The South Ural Military District (Russian: Южно-Уральский военный округ, ЮжУрВО; tr. Yuzhno-Uralsky Voyenny Okrug, YuzhUrVO) was a military administrative division of the Soviet Armed Forces that existed from 1 December 1941 to 15 January 1958.

==History==
According to the directive No. 0444 of People's Commissar of Defense of the USSR Josef Stalin on November 26, 1941, established the South Ural Military District in Bashkir, Headquarters of the Military District was in Chkalov, appointed Lieutenant General Vladimir Nikolaevich Kurdyumov as commander. The management of YuzhUrVO was formed on the basis of Headquarters Orel Military District. The district included the territory of Chkalov Oblast, Bashkir ASSR and West Kazakh (Uralsk Oblast, Guryev Oblast, and Akhtyubinsk Oblast).

The 193rd Rifle Division was reformed at Sorochinsk, within the District's boundaries, from December 1941 to 3 January 1942.

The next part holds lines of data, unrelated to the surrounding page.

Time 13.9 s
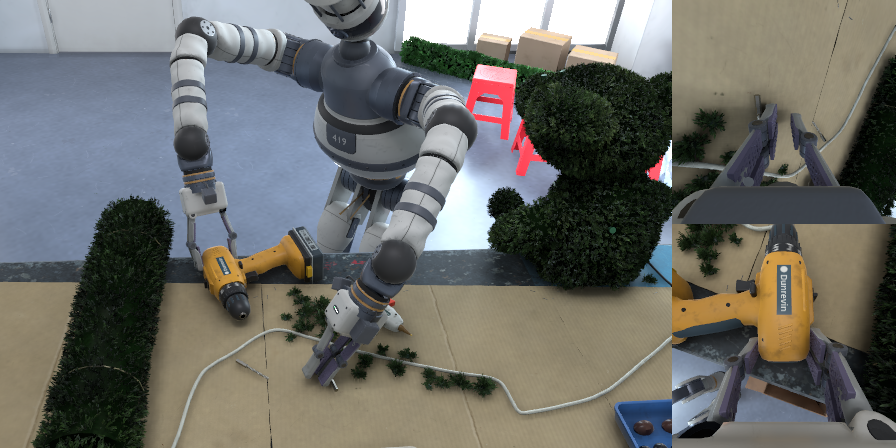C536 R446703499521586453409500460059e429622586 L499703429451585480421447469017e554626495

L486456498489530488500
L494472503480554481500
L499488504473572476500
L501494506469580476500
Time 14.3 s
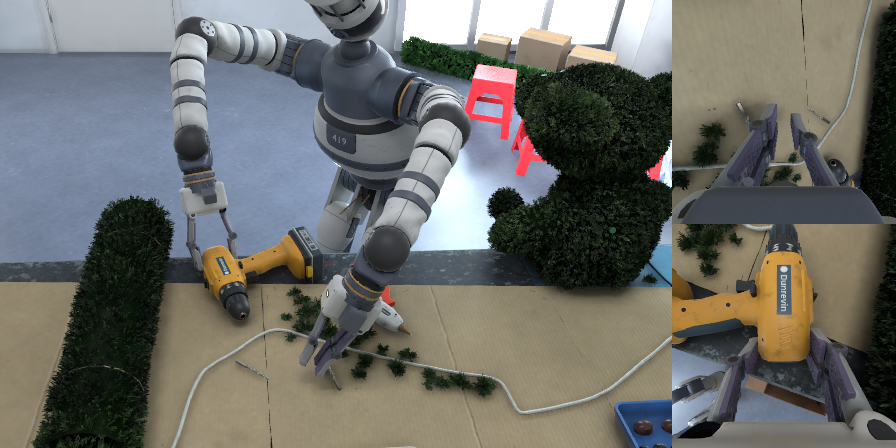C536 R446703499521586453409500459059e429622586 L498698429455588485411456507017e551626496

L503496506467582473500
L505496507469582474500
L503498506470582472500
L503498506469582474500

During the Khrushchev reduction of 1958, the South Ural Military District was disbanded, and its territory was assigned to the Volga and the Turkestan Military District.

==Commanders==
- Vladimir Nikolaevich Kurdyumov, Lieutenant-General (November 1941 - January 1942)
- Fedor Nikititch Remezov, Lieutenant-General (January - April 1942)
- Matvei Timofeevich Popov, Major-General (April 1942 - August 1943)
- Nikolai Ivanovich Dementyev, Major-General (August - September 1943)
- Max Reyter, Colonel-General (September 1943 - July 1945)
- Georgiy Zakharov, General of the Army (July 1945 - April 1946)
- Semyon Timoshenko, Marshal of the Soviet Union (April 1946 - March 1949)
- Pavel Alekseevich Belov, Colonel-General (March 1949 - May 1955)
- Yakov Kreizer, Colonel-General (May 1955 - January 1958)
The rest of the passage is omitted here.